Jetzt ist Konrad ausgestiegen. Luzie äugt durchs Fenster. Heute ist nur sein Vater dabei, er trägt Konrads Koffer zur großen Glastür, stellt sie ab und will die Tür aufdrücken. Ohne Erfolg, ganz klar, es ist viel zu früh. Luzie schaut auf den alten Radiowecker in der Garage. 16.36 Uhr. Papa sperrt um Punkt fünf auf, keine Minute früher. Jetzt muss ich vierundzwanzig Minuten hier in der Garage hocken, denkt Luzie und zieht sicherheitshalber das Garagentor so leise wie möglich zu.
Dann guckt sie wieder durch das Fenster. Konrad und sein Vater stehen ein wenig unschlüssig im Hof, dann sprechen sie miteinander, verabschieden sich. Aber was ist das? Der Vater gibt Konrad nur die Hand! Keine Umarmung, nichts. Und Konrad steht auch bloß da und guckt dumm aus der Wäsche. Dann steigt der Vater ins Auto, wendet umständlich und fährt langsam davon. Keiner der beiden winkt. Wo ist überhaupt Konrads Mutter, die sonst immer ewig an Konrad herumzupft und den Abschied immer noch weiter hinaus zögert?
Zu spät bemerkt Luzie, dass Konrad zu ihr herüberschaut. Das Fenster ist zwar nur klein und in der Garage kein Licht an, doch Luzie ist sich sicher: Er hat sie gesehen. Sie zieht den Kopf ein und denkt, bitte nicht, doch schon hört sie Konrads Stimme. »Luzie, bist du’s?«
Luzie antwortet nicht. Ich habe heute kein Glück, denkt sie. Kein Wunder, bei so vielen Fingern.
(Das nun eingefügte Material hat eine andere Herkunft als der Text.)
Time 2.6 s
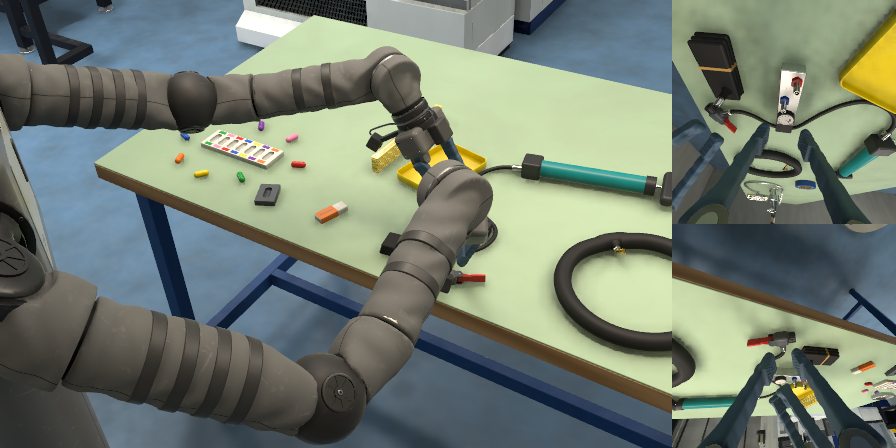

»Luzie, du bist da drin, oder?«
Luzie antwortet nicht. Sie hat jetzt schon wieder genug, denn Konrad hat es in den letzten Wochen des vergangenen Schuljahres wirklich zu weit getrieben. Eines Tages hockte er nämlich in ihrer Küche und unterhielt sich mit Mama. Luzie hatte an diesem Nachmittag nichtsahnend die Küche betreten, und Konrad saß da, dick und fett – obwohl das nicht möglich ist, denn Konrad ist spindeldürr –, und sprach von Feuchtbiotopen. Konrad kann sich wirklich über alles unterhalten und interessanterweise findet er immer sehr schnell heraus, welches Thema seine Gesprächspartner besonders lieben. Und Mama liebt Feuchtbiotope. Sie möchte unbedingt eines im Internatsgarten anlegen. Das ist natürlich Unfug, denn die Schüler würden auch ins Feuchtbiotop ihre Kaugummis und Kondome schmeißen, sagt Papa und Luzie denkt das auch. Wie auch immer, Konrad hatte in der Küche gesessen und auf Mama eingeredet. Sie hatte ihm sogar einen Kakao gekocht. Sein Mund hatte einen dunkelbraunen Kakaorand, und er sah Luzie, als sie die Küche betrat, mit seinen riesigen, moorseefarbenen Kulleraugen an.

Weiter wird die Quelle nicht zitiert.